Sunday, December 7, 2014

Kay Ako Imo Man



Kay ako imo man

Kay ako imo man… a very simple statement, yet unbounded in its essence. A person can’t proclaim such words if there is something or someone pushes him to do so. This simple statement can be pictured out as a testimonial of someone who has an experience of being assured or secured. It can also be associated as a promise or as a declaration of someone being caught up with his or her strong feeling or emotion.
My life as a seminarian, saying "Kay ako imo man" is indeed a concrete verbal expression of my willingness and desire to embrace the sacred priesthood. What moves me to arrive such reflection is my concrete experience of God in my everyday living. His presence is very lucid in my life’s circumstance.
I felt God’s call to serve when I was six years old. I started to love attending the mass every Sunday, and saying rosary with my family every six o’clock in the evening. In my childhood days, I have already this eager conviction to serve God in my own little way by becoming an altar server and at the same time a choir member.

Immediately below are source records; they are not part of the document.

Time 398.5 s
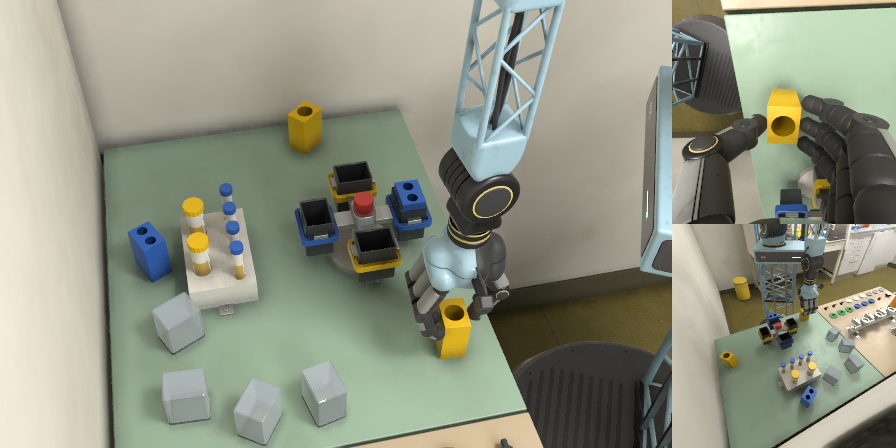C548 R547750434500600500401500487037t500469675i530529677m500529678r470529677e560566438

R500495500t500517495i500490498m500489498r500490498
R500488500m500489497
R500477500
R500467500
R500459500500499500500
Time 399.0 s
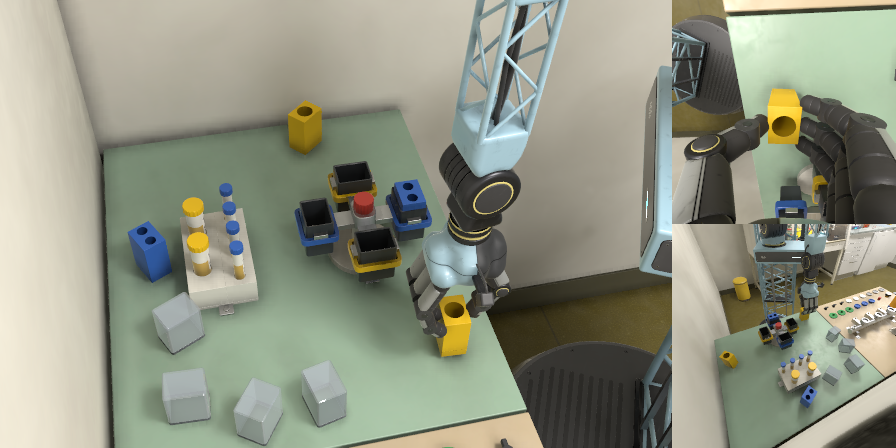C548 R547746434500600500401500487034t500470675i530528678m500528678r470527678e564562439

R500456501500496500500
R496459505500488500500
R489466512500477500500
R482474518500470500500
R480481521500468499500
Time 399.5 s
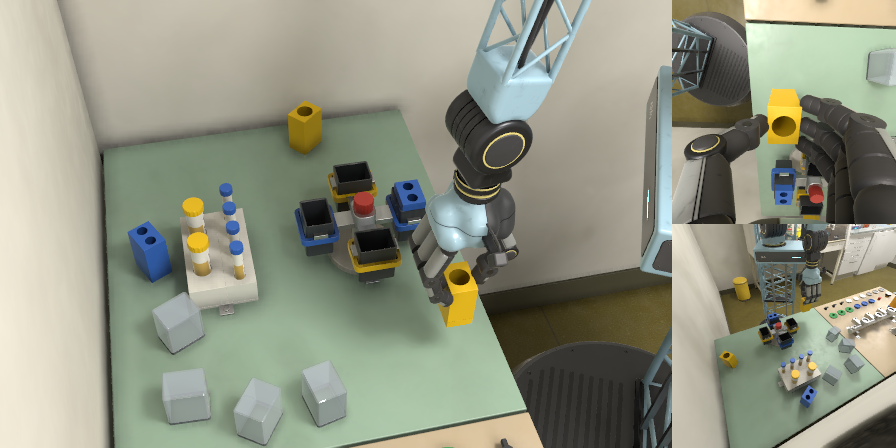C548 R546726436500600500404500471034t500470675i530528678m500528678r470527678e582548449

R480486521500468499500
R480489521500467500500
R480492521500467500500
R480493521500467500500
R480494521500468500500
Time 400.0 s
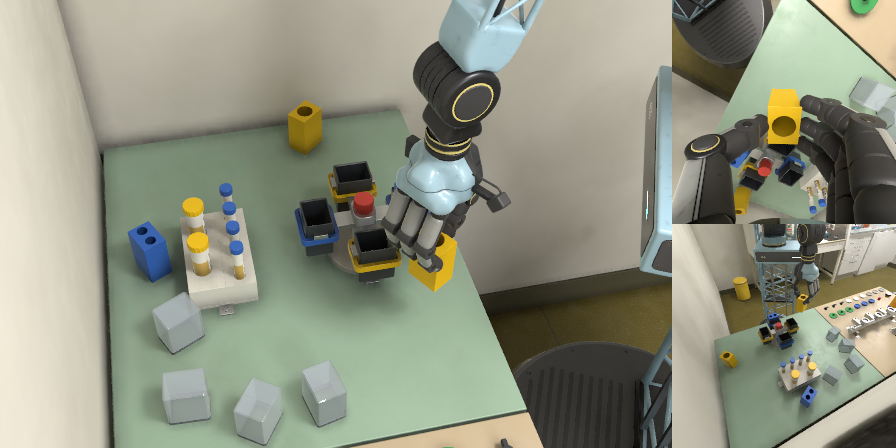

Time passed so swiftly and yet my desire to serve God and His people pushes me to think continually the possibility of becoming a priest. I have faith and trust in God that I am one of the called ones as laborers of his harvest. I felt that there is an overwhelming desire in me to follow Christ. I’ve found fulfillment in offering my whole self to Christian suffering, generosity and love. There is this burning desire in my heart that motivates me and pushes me to serve God and His people through the sacred priestly ministry.
In my almost six years in the formation, many things changed but one thing remains the same – my desire to embrace the priestly life. Over the years of configuring my heart and mind to the heart and mind of Jesus, and after the years of reflections and discernments, I firmly believe that this is God’s precious plan for me.
This song Kay Ako Imo Man is my original composition dedicated to God during my investiture. My heart sings and shouts with exultation for the favor God has done for me. This is a song of promise, a song of thanksgiving and a song of joy to the Lord. A song of submission to the will of God for I know and I believe that “kay ako iya man”. Allow me to end this article in a word of the late Sem. Dulchenar, “No one owns me except God.”  




Monday, November 24, 2014

Celibacy: Being in touch with our feelings and emotions


To start with, let me begin my article with a short conversation of the Seminarian and the Rector of the seminary.

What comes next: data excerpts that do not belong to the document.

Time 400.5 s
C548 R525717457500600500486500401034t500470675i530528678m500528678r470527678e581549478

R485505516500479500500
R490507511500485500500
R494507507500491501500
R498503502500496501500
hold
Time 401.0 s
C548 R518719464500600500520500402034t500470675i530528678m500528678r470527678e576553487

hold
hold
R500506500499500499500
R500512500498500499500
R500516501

Seminarian: Msgr., murag dili gyud ko angayan mag pari kay dali ra man gyud ko mahigugma’g gwapa.
Rector: Mao ba dong? Aw okey ra man na! Ang kuyaw kung dali ra ka mahigugma og maot.

Living a celibate life, as agreed by most, is very difficult to practice inasmuch as human feeling is concerned. Feeling is indubitable in our life; it is undeniably intrinsic in us. Even before the time we are born, we are already dominated by feelings through our parents. It is indeed the main reason why we experience love, being loved, hurt, sad, or happy. We are primarily influenced by our feelings so much so that in the first glance we would directly assert that living a celibate life is very difficult to realize.  

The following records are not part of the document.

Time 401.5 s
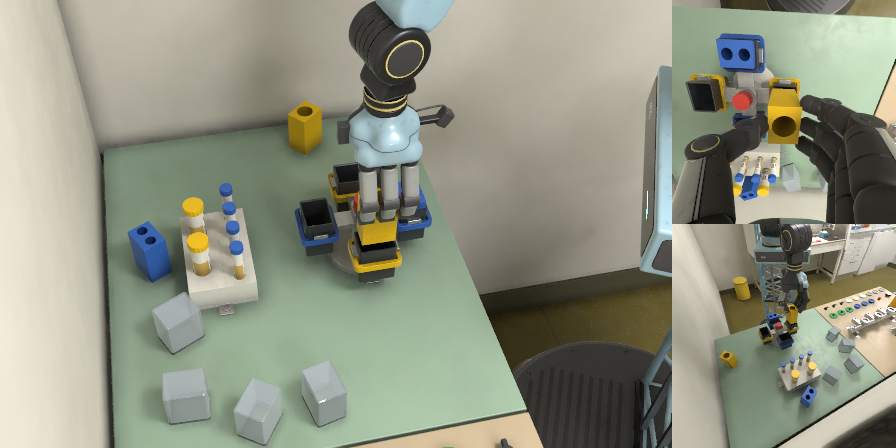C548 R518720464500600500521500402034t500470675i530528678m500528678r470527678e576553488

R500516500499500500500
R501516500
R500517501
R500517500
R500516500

Admittedly, as a seminarian aspiring to embrace the sacred priesthood, to live a chaste life, for the sake of Christ, is not easy as learning the alphabet or any mathematical equations. It is indeed a difficult endeavor. But then again, it doesn’t mean it cannot be realized. The difficulty of living a celibate life does not presupposes of something negative. Sad to say, many of us, if not all, misconceived the true essence of such virtue.

According to the CFC no. 1093, to live a life of chastity is tantamount to live a life having a purity of heart. In other words, the church demanded the clergy not to fall in love, rather the church encourage the clergy to love, but in a right and Christian way. In line with the premise above, the clergy must learn how to value love and to love itself, but in an inclusive way not in an exclusive way.  My point is, living a celibate life doesn’t mean we should stop loving. It does not mean we should stop listening to our feelings and emotions. Living a celibate life simply means to be in touch with our feelings and emotions. By doing so, we will know how to handle them and make them an instrument of evangelization. 

Finally, Rev. Msgr. Vicente Ray Pinagunda would say, “Celibacy is not a way of avoiding love. It is a way of loving.” Celibacy teaches us to become more loving, more caring, and more respectful. So much so that, celibacy helps us to deepen our understanding about love and bring us far away from the perils of our selfishness and aggressiveness. It helps us to a full realization of our mission; and that is to introduce Christ to all humanity. Furthermore, Priests who are called to embrace the celibate life is called to deepen their relationship with God through prayer. Celibacy is not just an outcome of personal endeavor. It is first and foremost a gift from God. No one can acquire it through own efforts. Thus, we have to have a constant dialogue with God through prayer.